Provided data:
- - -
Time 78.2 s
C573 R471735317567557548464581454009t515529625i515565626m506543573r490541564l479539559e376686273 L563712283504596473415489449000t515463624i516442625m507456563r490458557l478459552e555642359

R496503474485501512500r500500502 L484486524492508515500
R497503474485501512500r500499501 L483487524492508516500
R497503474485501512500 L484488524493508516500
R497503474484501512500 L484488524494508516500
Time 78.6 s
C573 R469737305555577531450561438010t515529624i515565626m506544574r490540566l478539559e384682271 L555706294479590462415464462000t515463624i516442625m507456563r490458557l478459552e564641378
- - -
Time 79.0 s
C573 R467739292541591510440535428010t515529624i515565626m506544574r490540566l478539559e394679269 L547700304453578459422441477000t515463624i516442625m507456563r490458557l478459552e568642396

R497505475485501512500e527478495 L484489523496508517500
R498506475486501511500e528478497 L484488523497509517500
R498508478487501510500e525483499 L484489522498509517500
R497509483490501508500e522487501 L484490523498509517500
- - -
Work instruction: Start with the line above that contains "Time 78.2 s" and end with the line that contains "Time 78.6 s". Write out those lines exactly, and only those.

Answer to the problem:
Time 78.2 s
C573 R471735317567557548464581454009t515529625i515565626m506543573r490541564l479539559e376686273 L563712283504596473415489449000t515463624i516442625m507456563r490458557l478459552e555642359

R496503474485501512500r500500502 L484486524492508515500
R497503474485501512500r500499501 L483487524492508516500
R497503474485501512500 L484488524493508516500
R497503474484501512500 L484488524494508516500
Time 78.6 s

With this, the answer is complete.